In 1794 he published a pamphlet, Peace and Reform, against War and Corruption, in answer to Arthur Young's The Example of France a Warning to Great Britain.
In 1788, Peter and Daniel Stuart undertook the printing of the Morning Post, a moderate Whig newspaper, which was then owned by Richard Tattersall, and was at a low ebb.
By buying in The Gazetteer and The Telegraph, good management and hiring talented writers, he made the Post a rival to the Morning Chronicle, then the top London daily.
Mackintosh, who wrote regularly for it in its earlier days, introduced Samuel Taylor Coleridge to Stuart in 1797.
On Coleridge's return it was arranged that he should give his whole time to the Morning Post and receive Stuart's largest salary.
An article which Stuart wrote, with Coleridge's assistance, in 1811 on the conduct of the princes in the regency question provoked a speech from the Duke of Sussex in the House of Lords.
In 1817 Stuart obtained a verdict against Daniel Lovell, editor of The Statesman, who had accused him of dishonestly taking money belonging to the Society of the Friends of the People.
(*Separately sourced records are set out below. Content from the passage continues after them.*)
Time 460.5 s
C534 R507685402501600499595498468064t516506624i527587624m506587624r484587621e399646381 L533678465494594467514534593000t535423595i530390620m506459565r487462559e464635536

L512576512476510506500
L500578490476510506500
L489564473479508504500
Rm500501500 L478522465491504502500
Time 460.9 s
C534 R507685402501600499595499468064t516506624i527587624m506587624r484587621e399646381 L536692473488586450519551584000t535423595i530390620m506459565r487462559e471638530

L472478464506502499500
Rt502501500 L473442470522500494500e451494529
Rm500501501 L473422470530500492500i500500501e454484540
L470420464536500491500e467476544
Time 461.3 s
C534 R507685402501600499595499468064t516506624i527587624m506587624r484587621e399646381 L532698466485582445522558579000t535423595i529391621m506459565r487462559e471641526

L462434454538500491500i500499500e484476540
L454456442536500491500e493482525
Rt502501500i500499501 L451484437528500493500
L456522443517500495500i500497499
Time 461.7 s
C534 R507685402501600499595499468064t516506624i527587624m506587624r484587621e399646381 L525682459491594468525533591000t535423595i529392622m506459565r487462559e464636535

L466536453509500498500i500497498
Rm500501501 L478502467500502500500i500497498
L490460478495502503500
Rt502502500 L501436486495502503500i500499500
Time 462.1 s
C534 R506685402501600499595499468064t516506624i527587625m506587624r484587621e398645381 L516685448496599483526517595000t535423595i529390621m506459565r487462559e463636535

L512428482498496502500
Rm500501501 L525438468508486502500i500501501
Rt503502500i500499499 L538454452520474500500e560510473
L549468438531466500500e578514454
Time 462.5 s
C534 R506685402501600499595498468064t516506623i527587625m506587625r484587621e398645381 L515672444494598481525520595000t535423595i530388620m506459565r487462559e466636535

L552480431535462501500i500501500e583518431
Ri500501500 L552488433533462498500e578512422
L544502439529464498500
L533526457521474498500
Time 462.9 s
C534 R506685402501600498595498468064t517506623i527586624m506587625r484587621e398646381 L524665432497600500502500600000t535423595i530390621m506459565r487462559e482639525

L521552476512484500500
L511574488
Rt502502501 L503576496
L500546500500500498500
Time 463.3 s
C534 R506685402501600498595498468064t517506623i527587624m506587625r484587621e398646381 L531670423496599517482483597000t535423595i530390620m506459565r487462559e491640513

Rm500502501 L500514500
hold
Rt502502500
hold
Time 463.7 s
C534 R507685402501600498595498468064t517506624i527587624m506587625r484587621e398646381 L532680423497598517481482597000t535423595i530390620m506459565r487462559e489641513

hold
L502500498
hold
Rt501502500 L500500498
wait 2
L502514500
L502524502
Coleridge wrote to Stuart in 1816, praising his journalism for the Courier: It is far, very far, from hyperbole to affirm, that you did more against the French scheme of Continental domination, than the Duke of Wellington has done; or rather Wellington could neither have been supplied by the Ministers, nor the Ministers supported by the Nation, but for the tone first given, and then constantly kept up, by the plain, unministerial, anti-opposition, anti-jacobin, anti-gallican, anti-Napoleonic spirit of your writings, aided by the colloquial good style, and evident good sense, in which as acting on an immense mass of knowledge of existing men and existing circumstances, you are superior to any man I ever met with in my life time.